Multilocus Sequence Analysis (MLSA): concatenated housekeeping genes; mitigates single-locus pitfalls, detects recombination.
Technical hurdles:
- Amplicons > $300$ bp difficult from degraded DNA.
- WGA may help but yields small fragments from poor samples.
- Single-locus failure (e.g., primer mismatch) ➔ use degenerate primers or multiple loci.
- Mixed-species samples require cloning or next-gen sequencing to deconvolute.

8. DNA Microarrays

Thousands to $10^6$ immobilized probes per 1–2 cm$^2$ chip.
Formats: glass slide, silicon, nylon; probes = oligos, amplicons, PNA, molecular beacons.
Workflow: fluorescently label sample DNA ➔ hybridize ➔ laser scan ➔ bioinformatic decoding.
Utility: high-throughput species signature detection or SNP scanning.
Limitations: expensive robotics/imagers; sophisticated data analysis.

Auxiliary Knowledge Boxes (Embedded in Article)

Mitochondrial DNA (mtDNA): high copy number, maternal inheritance, high mutation rate (animals) ➔ ideal for degraded forensic samples; plant mtDNA evolves slowly & contains non-coding bulk.
Polymerase Chain Reaction (PCR): exponential, in vitro amplification; contamination risk; primer design requires prior sequence.
Ribosomal RNA Genes: multi-copy clusters; ETS–18S–ITS–5.8S–ITS–28S (eukaryotes); 5S separate; 16S–ITS–23S–5S (prokaryotes).
Whole Genome Amplification (WGA): increases DNA quantity using PCR or isothermal methods; issues with allelic dropout and background synthesis in low-quality samples.
Online Resources: BLAST (NCBI), BOLD, GBIF, Tree-of-Life, IPNI, MycoBank, patent databases (Espacenet, WIPO, Google Patents).

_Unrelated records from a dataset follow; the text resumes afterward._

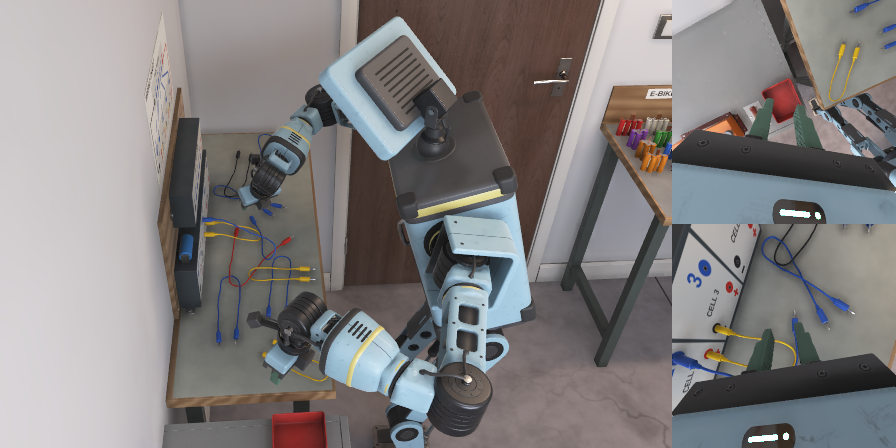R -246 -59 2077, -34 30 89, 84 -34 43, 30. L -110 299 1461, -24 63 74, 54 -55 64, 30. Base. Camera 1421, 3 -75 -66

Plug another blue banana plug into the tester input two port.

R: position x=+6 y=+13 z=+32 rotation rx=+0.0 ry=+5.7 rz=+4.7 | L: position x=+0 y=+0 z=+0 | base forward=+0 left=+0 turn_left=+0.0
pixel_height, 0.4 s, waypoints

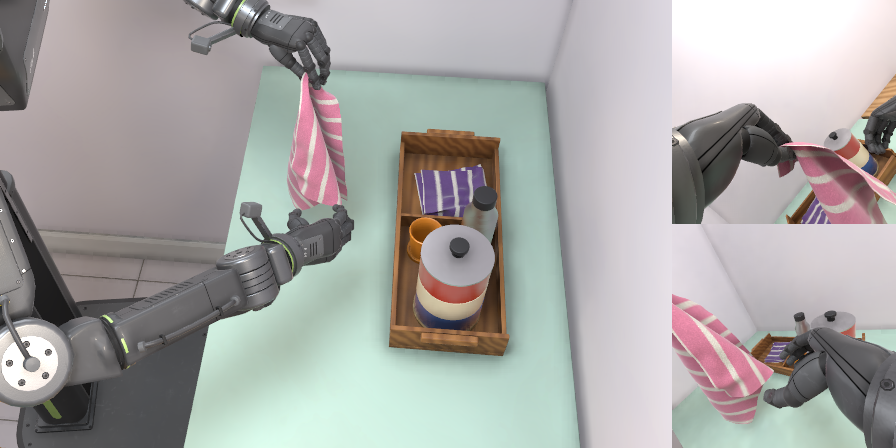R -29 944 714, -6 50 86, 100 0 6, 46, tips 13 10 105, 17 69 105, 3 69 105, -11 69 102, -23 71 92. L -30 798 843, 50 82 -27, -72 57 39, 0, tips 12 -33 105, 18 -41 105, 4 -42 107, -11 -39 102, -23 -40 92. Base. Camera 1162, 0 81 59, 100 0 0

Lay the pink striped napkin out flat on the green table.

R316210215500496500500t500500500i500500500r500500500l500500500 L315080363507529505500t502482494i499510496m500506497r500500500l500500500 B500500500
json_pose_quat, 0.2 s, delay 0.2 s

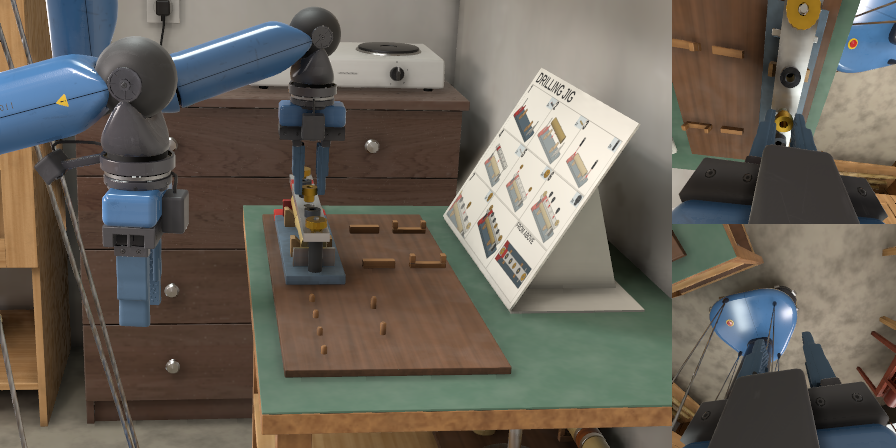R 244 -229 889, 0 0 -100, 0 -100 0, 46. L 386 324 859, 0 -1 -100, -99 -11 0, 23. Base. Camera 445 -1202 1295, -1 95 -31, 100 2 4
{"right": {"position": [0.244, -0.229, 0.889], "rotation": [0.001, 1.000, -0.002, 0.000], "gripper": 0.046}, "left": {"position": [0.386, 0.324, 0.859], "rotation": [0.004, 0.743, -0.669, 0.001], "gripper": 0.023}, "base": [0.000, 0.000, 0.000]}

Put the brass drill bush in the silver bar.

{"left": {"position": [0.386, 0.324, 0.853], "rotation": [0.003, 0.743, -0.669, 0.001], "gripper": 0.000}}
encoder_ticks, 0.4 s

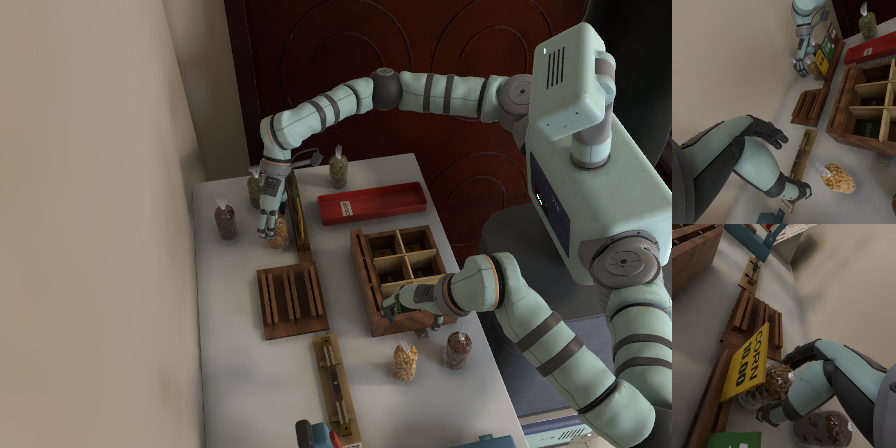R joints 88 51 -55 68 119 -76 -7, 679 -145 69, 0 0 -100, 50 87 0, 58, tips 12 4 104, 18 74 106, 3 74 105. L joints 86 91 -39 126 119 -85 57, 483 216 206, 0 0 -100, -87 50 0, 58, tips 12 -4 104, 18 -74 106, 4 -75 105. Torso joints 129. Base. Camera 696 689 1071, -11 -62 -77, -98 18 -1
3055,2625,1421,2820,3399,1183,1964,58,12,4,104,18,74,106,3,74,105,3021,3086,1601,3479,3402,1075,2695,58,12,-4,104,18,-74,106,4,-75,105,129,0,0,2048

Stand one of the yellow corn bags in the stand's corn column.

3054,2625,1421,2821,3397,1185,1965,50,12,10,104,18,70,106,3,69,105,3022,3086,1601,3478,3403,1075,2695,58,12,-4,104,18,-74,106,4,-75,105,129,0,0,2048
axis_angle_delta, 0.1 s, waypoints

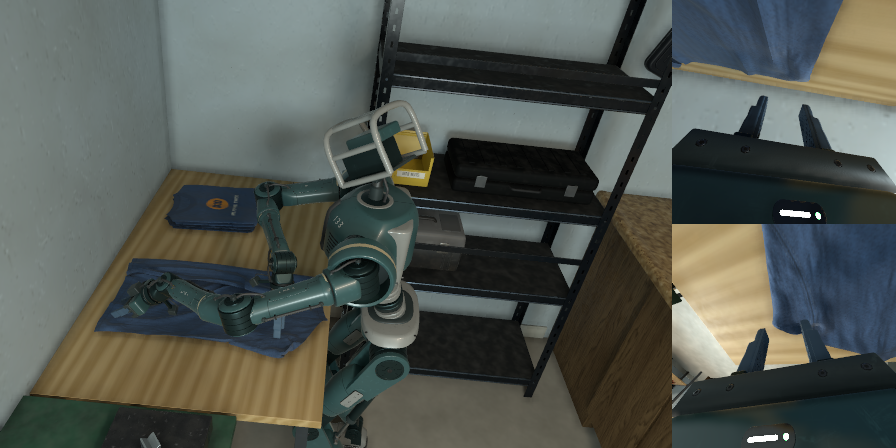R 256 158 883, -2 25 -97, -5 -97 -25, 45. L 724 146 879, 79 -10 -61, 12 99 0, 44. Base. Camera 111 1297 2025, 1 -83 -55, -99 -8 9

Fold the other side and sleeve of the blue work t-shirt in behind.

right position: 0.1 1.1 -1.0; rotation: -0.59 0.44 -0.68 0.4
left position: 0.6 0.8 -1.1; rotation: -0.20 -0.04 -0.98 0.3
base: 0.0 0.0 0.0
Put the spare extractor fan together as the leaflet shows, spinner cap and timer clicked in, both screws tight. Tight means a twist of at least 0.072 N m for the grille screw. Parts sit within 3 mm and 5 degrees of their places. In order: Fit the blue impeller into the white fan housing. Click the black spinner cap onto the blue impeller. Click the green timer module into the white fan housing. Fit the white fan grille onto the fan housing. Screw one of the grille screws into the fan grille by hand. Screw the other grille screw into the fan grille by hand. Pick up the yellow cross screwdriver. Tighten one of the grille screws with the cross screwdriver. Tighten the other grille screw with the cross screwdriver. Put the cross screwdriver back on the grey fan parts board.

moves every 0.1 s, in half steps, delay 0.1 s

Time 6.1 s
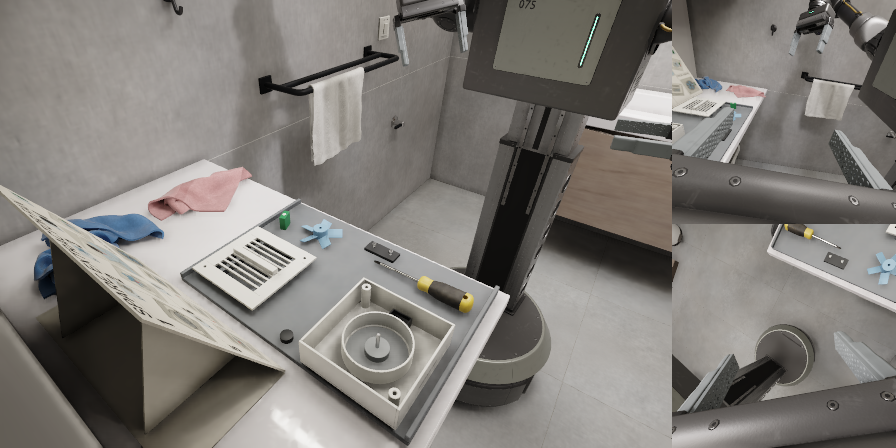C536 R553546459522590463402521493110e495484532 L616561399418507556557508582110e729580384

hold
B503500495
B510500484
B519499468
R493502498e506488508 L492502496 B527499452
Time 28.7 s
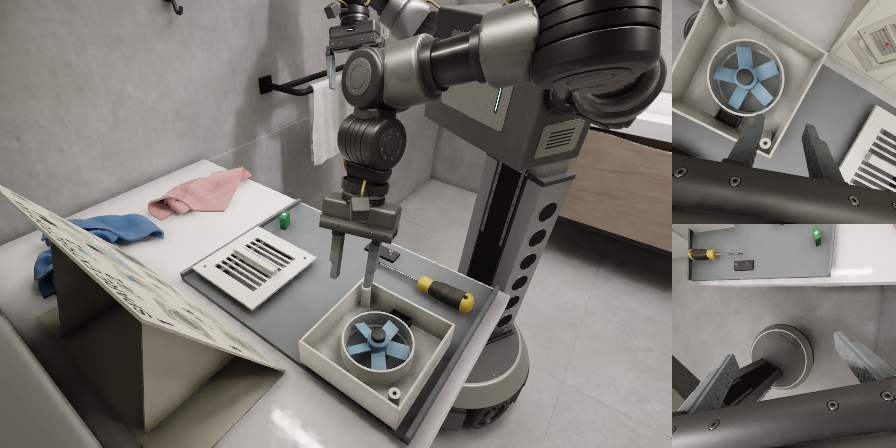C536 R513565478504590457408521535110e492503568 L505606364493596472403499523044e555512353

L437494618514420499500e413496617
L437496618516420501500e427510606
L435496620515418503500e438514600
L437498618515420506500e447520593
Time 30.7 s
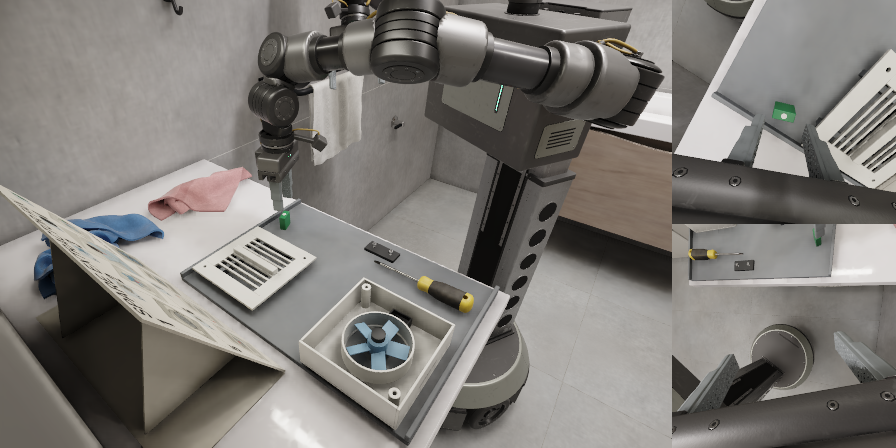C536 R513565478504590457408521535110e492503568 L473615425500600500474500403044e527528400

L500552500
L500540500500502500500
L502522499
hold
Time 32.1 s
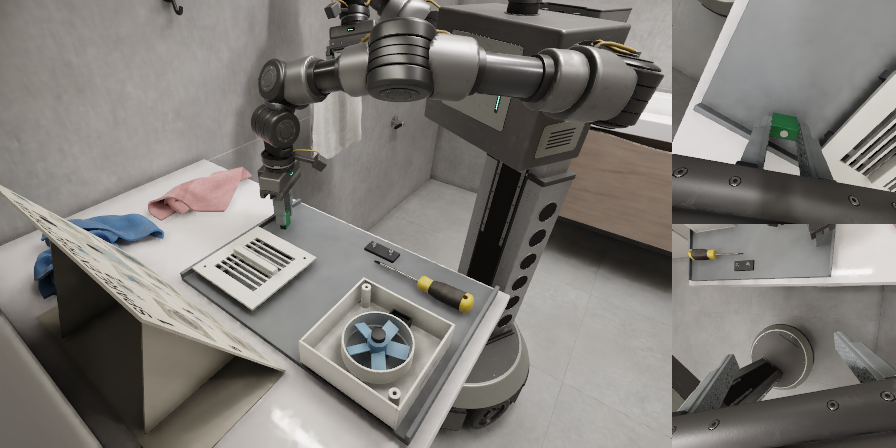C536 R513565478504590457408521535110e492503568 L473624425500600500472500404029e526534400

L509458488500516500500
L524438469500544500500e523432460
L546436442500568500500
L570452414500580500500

Practical Criteria for Method Selection

Sample state: quantity, degradation, presence of mixtures.
Discriminatory depth required (strain vs. species vs. genus).
Laboratory budget & equipment.
Time constraints.
Need for throughput / automation.
Regulatory or forensic admissibility.

Current & Emerging Technologies / Future Directions

Two megatrends: miniaturization & high-throughput.
Multiplex SNP genotyping: minisequencing, primer-extension microarrays, coded microspheres, SCOLA.
Portable diagnostics aspirations:
- Combine isothermal amplification + microfluidics + nanotech.
- Nanobiotechnology innovations:
  • Carbon nanotube & quantum-dot probes enable single-molecule polymorphism reading.
  • Atomic Force Microscopy with nanotube tips directly haplotypes kilobase DNA.
- Electrochemical biosensors translate hybridization into electronic signals — potential point-of-care devices.
- Optical mapping: immobilize single DNA molecules, create ordered restriction maps ➔ genome-scale species signatures without PCR.

Ethical, Philosophical & Practical Implications

Rapid DNA ID influences biodiversity conservation, invasive-species monitoring, disease control, and forensic justice.
But greater access ≠ greater understanding; proper population-genetic frameworks remain essential.
Data quality, database curation, and cross-disciplinary literacy determine real-world usefulness.